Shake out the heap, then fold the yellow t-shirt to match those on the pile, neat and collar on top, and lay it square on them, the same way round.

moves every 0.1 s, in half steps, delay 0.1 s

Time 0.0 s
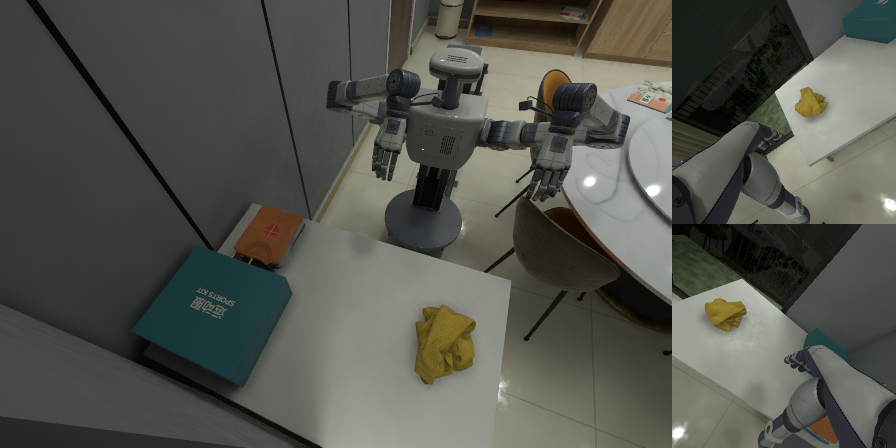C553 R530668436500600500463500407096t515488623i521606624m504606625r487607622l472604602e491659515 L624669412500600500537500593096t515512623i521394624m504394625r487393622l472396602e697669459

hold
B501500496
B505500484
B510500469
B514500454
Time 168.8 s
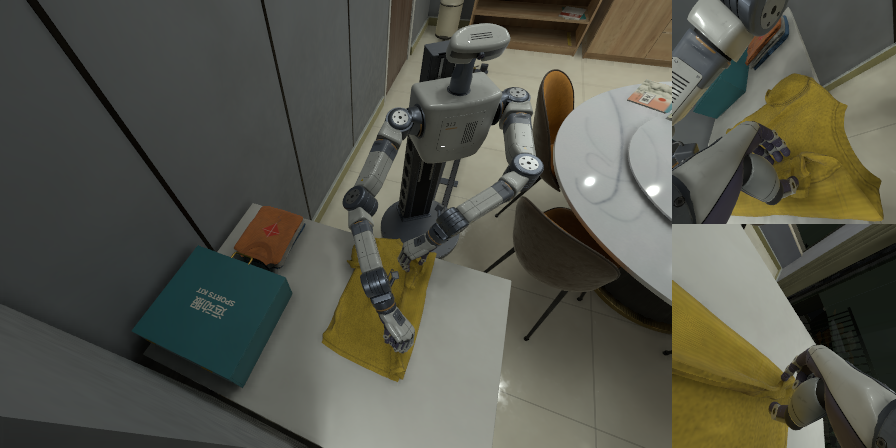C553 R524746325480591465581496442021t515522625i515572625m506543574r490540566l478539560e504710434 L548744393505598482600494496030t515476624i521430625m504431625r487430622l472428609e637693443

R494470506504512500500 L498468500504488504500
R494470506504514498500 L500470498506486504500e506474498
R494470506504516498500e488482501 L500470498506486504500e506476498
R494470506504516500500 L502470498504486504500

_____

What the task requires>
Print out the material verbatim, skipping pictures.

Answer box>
Shake out the heap, then fold the yellow t-shirt to match those on the pile, neat and collar on top, and lay it square on them, the same way round.

moves every 0.1 s, in half steps, delay 0.1 s

Time 0.0 s
C553 R530668436500600500463500407096t515488623i521606624m504606625r487607622l472604602e491659515 L624669412500600500537500593096t515512623i521394624m504394625r487393622l472396602e697669459

hold
B501500496
B505500484
B510500469
B514500454
Time 168.8 s
C553 R524746325480591465581496442021t515522625i515572625m506543574r490540566l478539560e504710434 L548744393505598482600494496030t515476624i521430625m504431625r487430622l472428609e637693443

R494470506504512500500 L498468500504488504500
R494470506504514498500 L500470498506486504500e506474498
R494470506504516498500e488482501 L500470498506486504500e506476498
R494470506504516500500 L502470498504486504500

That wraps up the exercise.